Several decades ago, USANs were derived by condensing the systematic chemical name of the substance into a shorter name that was eaier for healthcare professionals to write, say and remember. However, this practice led to the creation of many similar names, and healthcare providers too often confused names that looked or sounded similar. Because changing the names of established drugs would confuse healthcare providers further, older drugs still have names based on this system.
Current nomenclature practices rely on the use of stems, suffixes that classify drugs according to their chemical structure, indication or mechanism of action. For example, antiviral substances receive a -vir stem; cyclooxygenase-2 inhibitors are assigned to the -coxib stem; and peptides are names with a -tide stem.
To differentiate members of the same class, a "fantasy" prefix with no meaning is used. Several rules affect the choice of prefix. Prefixes cannot contain specific letters or letter combinations (e.g., i, y, k, th, ph) that lead to ambiguous pronunciations, or pronunciation difficulties in languages other than English. Prefixes cannot refer to or be derived from anatomy, targets, a site of action, the drug's trade name, the innovator company's name, the manufacturer code, dosage forms, or chemical moieties within the compound. They cannot imply that a drug is new, better or stronger (bene-, fort-, nova-).
Occasionally, the USAN Council may use infixes to differentiate among subgroups of the same class of drugs. Thus the -pultide stem/infix combination is used for peptides that are prescribed as pulmonary surfactants. A complete list of USAN stems and infixes is available online for use in applying.
Biologics (i.e., monoclonal antibodies, gene therapies, cell therapies and some proteins) are named according to specific nomenclature schemes for these substances. The monoclonal antibody nomenclature scheme is a well-established example. All antibodies receive a -mab suffix; an infix to indicate the source (-xi- for chimeric, -zu- for humanized, -u- for fully human), and an infix for the disease or target (-li(m) for immunomodulators, -tu(m) for antitumor targets), and a fantasy prefix.
USAN publications
The Newly Approved USAN section of the web site lists newly adopted USAN released for publication. Recent changes include conversion of adoption statements to pdf files and posting downloadable applications in MS Word format. In addition, the USAN Council has reviewed policies regarding the use of two-word names for salts and esters. A document that explains two-word names and an updated list of USAN designations for radicals, salts, counterions, coprecipitated solvent molecules, and ester groups, and other moieties were posted. New nomenclature schemes for gene and cell therapies have also been posted.

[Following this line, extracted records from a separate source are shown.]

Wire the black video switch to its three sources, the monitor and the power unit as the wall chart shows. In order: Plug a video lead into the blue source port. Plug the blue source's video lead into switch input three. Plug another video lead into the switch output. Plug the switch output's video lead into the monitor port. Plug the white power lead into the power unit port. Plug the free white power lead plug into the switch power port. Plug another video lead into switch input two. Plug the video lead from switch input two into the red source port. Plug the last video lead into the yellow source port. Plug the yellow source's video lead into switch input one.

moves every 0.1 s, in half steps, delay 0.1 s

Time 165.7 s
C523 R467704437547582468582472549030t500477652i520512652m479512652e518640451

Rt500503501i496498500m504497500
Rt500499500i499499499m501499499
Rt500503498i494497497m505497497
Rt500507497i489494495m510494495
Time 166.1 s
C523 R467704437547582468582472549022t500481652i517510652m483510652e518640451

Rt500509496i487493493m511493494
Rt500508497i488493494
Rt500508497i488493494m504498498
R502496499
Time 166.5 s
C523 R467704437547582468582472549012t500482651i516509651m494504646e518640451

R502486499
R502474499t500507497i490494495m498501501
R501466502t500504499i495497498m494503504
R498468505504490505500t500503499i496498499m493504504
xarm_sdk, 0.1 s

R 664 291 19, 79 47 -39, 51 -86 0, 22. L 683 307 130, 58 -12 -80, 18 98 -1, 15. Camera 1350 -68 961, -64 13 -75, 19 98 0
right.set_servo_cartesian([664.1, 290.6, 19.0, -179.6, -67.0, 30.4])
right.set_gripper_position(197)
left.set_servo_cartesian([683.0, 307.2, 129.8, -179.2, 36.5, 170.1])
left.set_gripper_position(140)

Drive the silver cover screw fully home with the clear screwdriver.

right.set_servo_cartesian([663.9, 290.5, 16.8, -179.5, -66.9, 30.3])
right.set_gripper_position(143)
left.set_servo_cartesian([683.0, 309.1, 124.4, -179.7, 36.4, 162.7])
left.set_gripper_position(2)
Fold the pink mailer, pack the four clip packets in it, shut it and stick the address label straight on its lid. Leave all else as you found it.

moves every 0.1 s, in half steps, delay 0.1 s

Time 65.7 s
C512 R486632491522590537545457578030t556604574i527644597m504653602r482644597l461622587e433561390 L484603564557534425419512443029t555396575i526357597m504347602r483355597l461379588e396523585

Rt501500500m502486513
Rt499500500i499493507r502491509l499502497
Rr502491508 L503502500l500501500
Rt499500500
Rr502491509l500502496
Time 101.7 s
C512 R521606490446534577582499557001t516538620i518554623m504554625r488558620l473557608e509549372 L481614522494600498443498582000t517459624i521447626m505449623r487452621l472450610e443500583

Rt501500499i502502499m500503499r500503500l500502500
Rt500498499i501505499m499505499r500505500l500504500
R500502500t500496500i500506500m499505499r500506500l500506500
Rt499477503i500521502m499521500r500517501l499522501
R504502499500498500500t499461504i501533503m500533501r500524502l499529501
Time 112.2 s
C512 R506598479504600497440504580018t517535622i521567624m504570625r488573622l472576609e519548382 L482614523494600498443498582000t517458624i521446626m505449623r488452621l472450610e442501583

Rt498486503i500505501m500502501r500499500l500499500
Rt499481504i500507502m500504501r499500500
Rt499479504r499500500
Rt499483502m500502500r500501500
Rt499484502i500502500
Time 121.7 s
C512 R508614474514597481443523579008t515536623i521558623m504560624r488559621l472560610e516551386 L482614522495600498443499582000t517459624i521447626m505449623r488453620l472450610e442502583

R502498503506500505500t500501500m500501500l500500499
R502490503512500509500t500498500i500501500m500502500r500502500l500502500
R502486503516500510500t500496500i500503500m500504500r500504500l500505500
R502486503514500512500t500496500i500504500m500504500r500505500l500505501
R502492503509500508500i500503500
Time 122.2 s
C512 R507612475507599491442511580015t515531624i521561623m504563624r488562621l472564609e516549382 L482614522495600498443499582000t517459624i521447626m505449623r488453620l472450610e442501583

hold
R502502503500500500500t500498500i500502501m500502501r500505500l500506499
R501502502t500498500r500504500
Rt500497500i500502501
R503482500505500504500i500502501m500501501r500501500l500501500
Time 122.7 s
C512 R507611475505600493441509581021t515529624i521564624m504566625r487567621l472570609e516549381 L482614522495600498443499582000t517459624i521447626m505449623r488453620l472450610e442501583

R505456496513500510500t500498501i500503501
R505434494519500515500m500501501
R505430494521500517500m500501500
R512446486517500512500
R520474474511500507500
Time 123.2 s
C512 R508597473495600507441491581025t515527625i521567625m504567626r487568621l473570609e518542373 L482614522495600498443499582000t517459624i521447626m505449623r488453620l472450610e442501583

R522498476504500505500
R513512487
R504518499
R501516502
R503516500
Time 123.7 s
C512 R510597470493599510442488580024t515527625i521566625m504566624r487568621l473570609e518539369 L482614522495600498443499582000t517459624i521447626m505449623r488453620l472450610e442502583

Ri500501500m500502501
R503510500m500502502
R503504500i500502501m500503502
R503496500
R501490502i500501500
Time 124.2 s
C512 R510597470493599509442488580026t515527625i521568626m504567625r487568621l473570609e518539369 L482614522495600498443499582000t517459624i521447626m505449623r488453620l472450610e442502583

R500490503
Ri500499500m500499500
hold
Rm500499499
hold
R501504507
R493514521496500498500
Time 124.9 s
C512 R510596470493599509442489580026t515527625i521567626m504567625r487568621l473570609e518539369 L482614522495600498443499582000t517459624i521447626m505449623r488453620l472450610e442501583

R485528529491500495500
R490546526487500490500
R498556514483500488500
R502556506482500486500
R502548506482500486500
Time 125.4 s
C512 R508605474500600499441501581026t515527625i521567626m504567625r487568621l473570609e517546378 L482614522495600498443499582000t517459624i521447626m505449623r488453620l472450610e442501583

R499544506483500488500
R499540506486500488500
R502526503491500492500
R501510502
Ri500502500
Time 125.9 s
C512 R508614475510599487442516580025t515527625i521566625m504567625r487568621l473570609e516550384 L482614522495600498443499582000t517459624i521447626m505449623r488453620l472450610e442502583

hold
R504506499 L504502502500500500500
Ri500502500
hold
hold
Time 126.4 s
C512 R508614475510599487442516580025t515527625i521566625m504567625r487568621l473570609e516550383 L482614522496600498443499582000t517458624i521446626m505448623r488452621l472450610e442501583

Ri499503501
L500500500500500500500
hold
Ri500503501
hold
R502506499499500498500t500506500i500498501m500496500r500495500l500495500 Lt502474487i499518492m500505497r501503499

When adoption statements are published on the USAN Web site, they are also sent to the USP and Chemical Abstracts Service. The USP publishes the USP Dictionary of USAN and International Drug Names annually.
USAN staff has also begun publishing a quarterly newsletter to provide additional information to manufacturers and to answer frequently asked questions. Recent topics include requests for new stems, trademarks searches and two-word names. Future newsletters will focus on the standardized pronunciation rules.